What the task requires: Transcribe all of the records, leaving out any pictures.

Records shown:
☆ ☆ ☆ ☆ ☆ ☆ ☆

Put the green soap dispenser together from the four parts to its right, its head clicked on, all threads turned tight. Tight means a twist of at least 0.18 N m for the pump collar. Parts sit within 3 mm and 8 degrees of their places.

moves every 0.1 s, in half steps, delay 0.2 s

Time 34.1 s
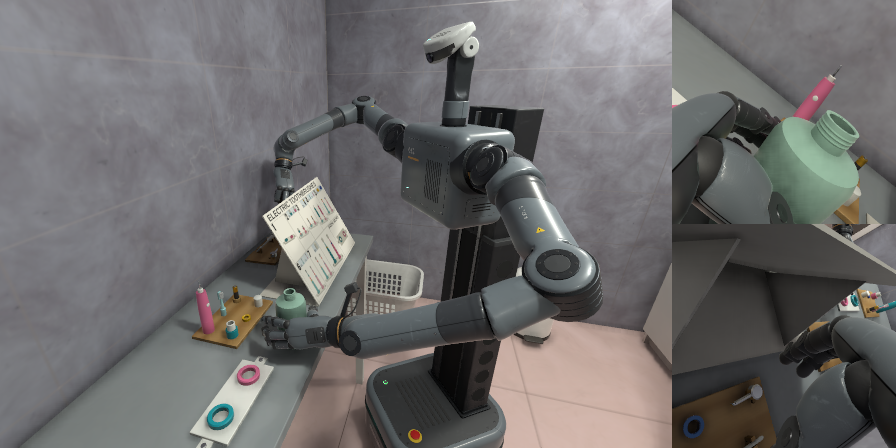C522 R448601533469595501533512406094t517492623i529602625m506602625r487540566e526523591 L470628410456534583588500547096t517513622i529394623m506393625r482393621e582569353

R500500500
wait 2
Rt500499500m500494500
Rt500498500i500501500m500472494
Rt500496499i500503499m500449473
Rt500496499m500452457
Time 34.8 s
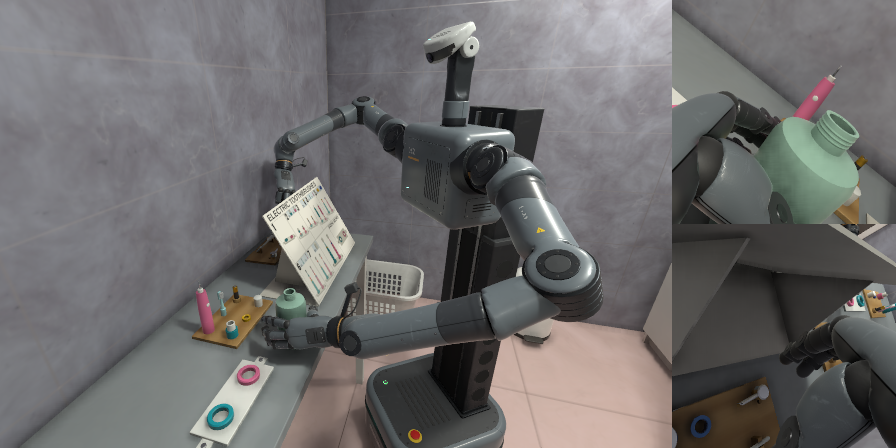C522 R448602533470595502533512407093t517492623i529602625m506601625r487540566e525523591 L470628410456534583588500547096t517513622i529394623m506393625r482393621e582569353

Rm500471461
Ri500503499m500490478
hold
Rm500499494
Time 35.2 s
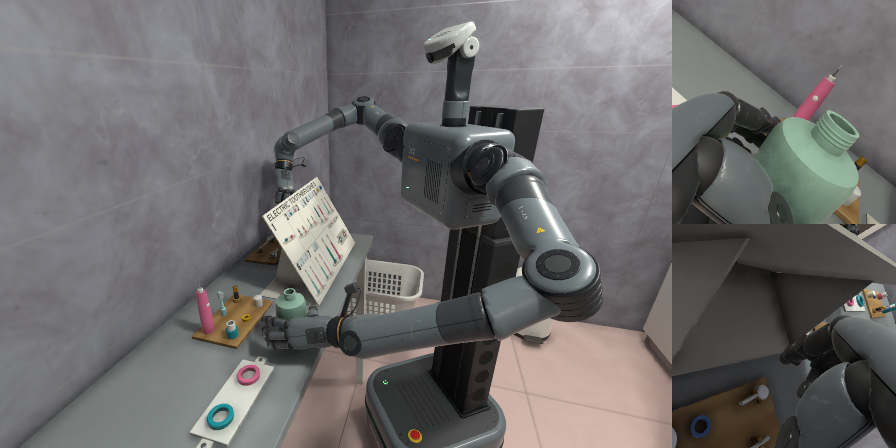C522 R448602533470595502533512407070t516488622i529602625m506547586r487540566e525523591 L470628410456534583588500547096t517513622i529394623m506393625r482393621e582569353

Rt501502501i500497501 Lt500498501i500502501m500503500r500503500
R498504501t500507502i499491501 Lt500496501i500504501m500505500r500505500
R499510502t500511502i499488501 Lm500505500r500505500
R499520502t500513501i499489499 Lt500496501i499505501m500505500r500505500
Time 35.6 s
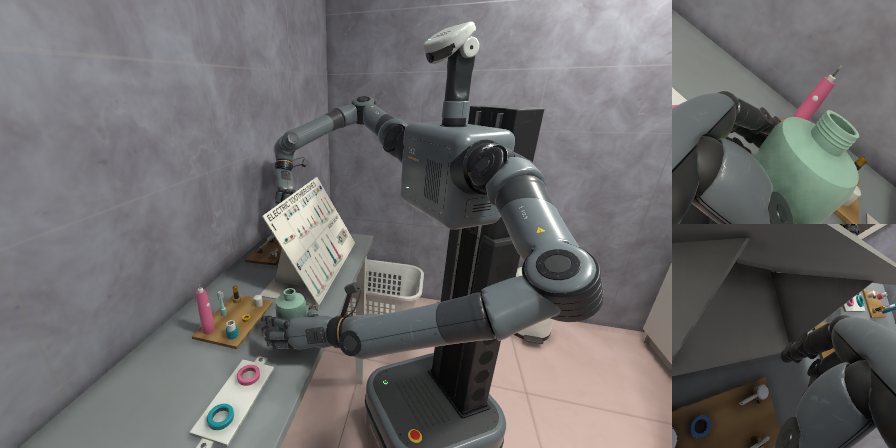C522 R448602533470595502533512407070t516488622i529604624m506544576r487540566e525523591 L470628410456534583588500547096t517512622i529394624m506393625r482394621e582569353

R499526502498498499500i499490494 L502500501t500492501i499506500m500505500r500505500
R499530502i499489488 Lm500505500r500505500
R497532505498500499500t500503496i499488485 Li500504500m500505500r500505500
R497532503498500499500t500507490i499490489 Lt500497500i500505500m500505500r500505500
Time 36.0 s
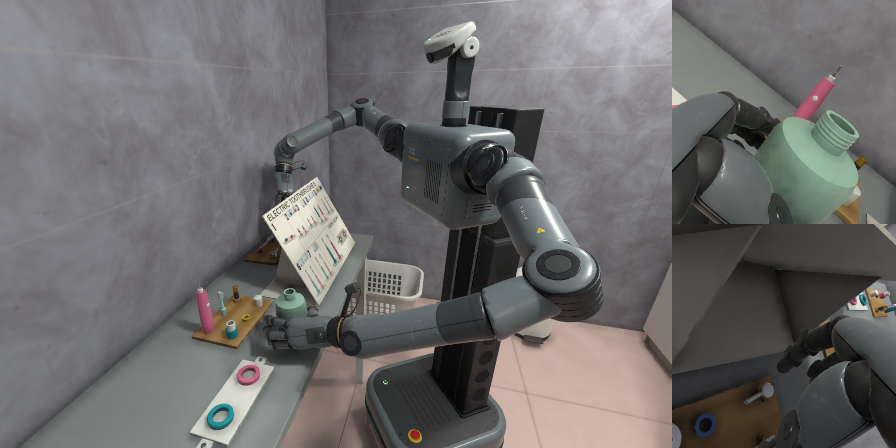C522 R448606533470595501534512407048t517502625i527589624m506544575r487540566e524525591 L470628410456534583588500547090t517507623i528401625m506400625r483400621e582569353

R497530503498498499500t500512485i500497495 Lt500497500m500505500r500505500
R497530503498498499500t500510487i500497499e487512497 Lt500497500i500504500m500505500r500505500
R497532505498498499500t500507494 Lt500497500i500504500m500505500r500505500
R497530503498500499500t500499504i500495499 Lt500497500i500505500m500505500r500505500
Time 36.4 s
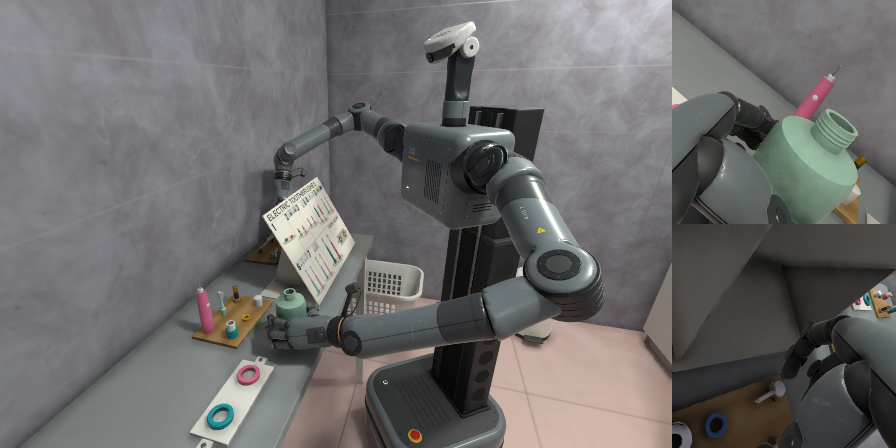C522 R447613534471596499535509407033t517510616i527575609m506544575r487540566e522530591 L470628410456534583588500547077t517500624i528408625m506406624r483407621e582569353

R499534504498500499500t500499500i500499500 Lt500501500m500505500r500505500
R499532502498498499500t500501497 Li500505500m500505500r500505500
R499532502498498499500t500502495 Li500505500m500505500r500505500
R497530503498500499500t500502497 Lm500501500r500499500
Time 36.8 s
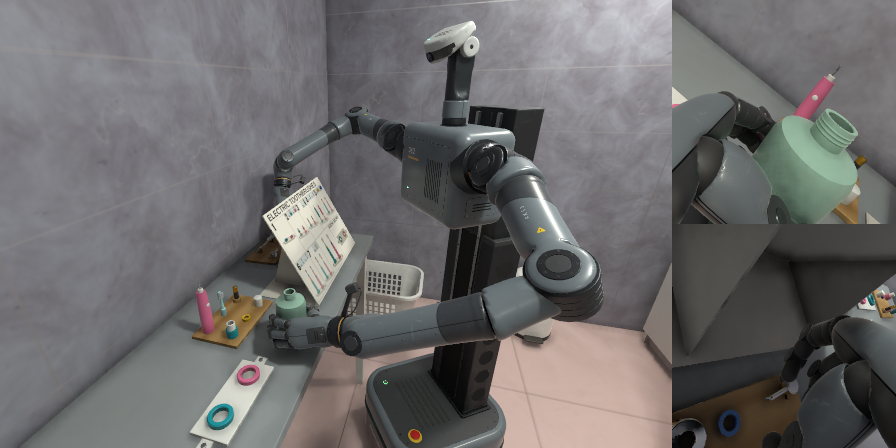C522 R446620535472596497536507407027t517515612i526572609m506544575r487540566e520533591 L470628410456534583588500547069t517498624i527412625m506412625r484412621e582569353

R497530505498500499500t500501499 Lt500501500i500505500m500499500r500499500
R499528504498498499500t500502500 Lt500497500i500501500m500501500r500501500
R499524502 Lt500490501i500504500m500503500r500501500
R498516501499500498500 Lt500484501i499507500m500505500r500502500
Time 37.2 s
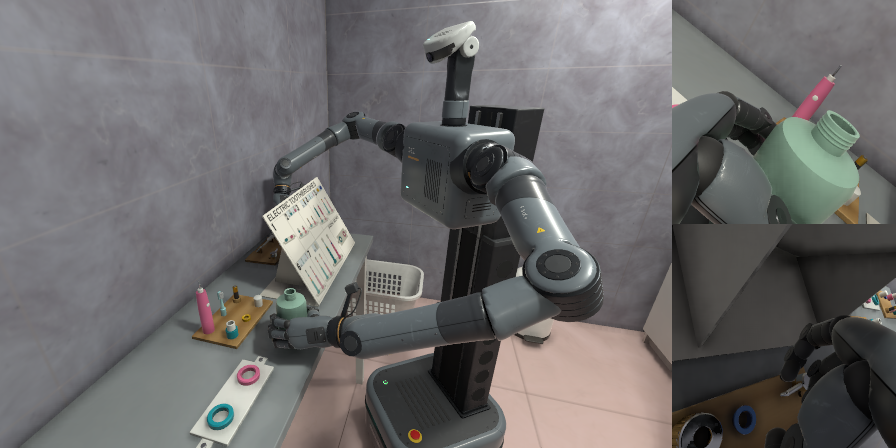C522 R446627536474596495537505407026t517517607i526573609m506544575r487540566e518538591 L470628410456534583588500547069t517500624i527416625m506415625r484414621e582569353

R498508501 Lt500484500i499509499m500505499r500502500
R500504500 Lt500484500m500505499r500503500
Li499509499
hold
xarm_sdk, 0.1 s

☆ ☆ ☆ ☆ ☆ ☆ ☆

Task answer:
Put the green soap dispenser together from the four parts to its right, its head clicked on, all threads turned tight. Tight means a twist of at least 0.18 N m for the pump collar. Parts sit within 3 mm and 8 degrees of their places.

moves every 0.1 s, in half steps, delay 0.2 s

Time 34.1 s
C522 R448601533469595501533512406094t517492623i529602625m506602625r487540566e526523591 L470628410456534583588500547096t517513622i529394623m506393625r482393621e582569353

R500500500
wait 2
Rt500499500m500494500
Rt500498500i500501500m500472494
Rt500496499i500503499m500449473
Rt500496499m500452457
Time 34.8 s
C522 R448602533470595502533512407093t517492623i529602625m506601625r487540566e525523591 L470628410456534583588500547096t517513622i529394623m506393625r482393621e582569353

Rm500471461
Ri500503499m500490478
hold
Rm500499494
Time 35.2 s
C522 R448602533470595502533512407070t516488622i529602625m506547586r487540566e525523591 L470628410456534583588500547096t517513622i529394623m506393625r482393621e582569353

Rt501502501i500497501 Lt500498501i500502501m500503500r500503500
R498504501t500507502i499491501 Lt500496501i500504501m500505500r500505500
R499510502t500511502i499488501 Lm500505500r500505500
R499520502t500513501i499489499 Lt500496501i499505501m500505500r500505500
Time 35.6 s
C522 R448602533470595502533512407070t516488622i529604624m506544576r487540566e525523591 L470628410456534583588500547096t517512622i529394624m506393625r482394621e582569353

R499526502498498499500i499490494 L502500501t500492501i499506500m500505500r500505500
R499530502i499489488 Lm500505500r500505500
R497532505498500499500t500503496i499488485 Li500504500m500505500r500505500
R497532503498500499500t500507490i499490489 Lt500497500i500505500m500505500r500505500
Time 36.0 s
C522 R448606533470595501534512407048t517502625i527589624m506544575r487540566e524525591 L470628410456534583588500547090t517507623i528401625m506400625r483400621e582569353

R497530503498498499500t500512485i500497495 Lt500497500m500505500r500505500
R497530503498498499500t500510487i500497499e487512497 Lt500497500i500504500m500505500r500505500
R497532505498498499500t500507494 Lt500497500i500504500m500505500r500505500
R497530503498500499500t500499504i500495499 Lt500497500i500505500m500505500r500505500
Time 36.4 s
C522 R447613534471596499535509407033t517510616i527575609m506544575r487540566e522530591 L470628410456534583588500547077t517500624i528408625m506406624r483407621e582569353

R499534504498500499500t500499500i500499500 Lt500501500m500505500r500505500
R499532502498498499500t500501497 Li500505500m500505500r500505500
R499532502498498499500t500502495 Li500505500m500505500r500505500
R497530503498500499500t500502497 Lm500501500r500499500
Time 36.8 s
C522 R446620535472596497536507407027t517515612i526572609m506544575r487540566e520533591 L470628410456534583588500547069t517498624i527412625m506412625r484412621e582569353

R497530505498500499500t500501499 Lt500501500i500505500m500499500r500499500
R499528504498498499500t500502500 Lt500497500i500501500m500501500r500501500
R499524502 Lt500490501i500504500m500503500r500501500
R498516501499500498500 Lt500484501i499507500m500505500r500502500
Time 37.2 s
C522 R446627536474596495537505407026t517517607i526573609m506544575r487540566e518538591 L470628410456534583588500547069t517500624i527416625m506415625r484414621e582569353

R498508501 Lt500484500i499509499m500505499r500502500
R500504500 Lt500484500m500505499r500503500
Li499509499
hold
xarm_sdk, 0.1 s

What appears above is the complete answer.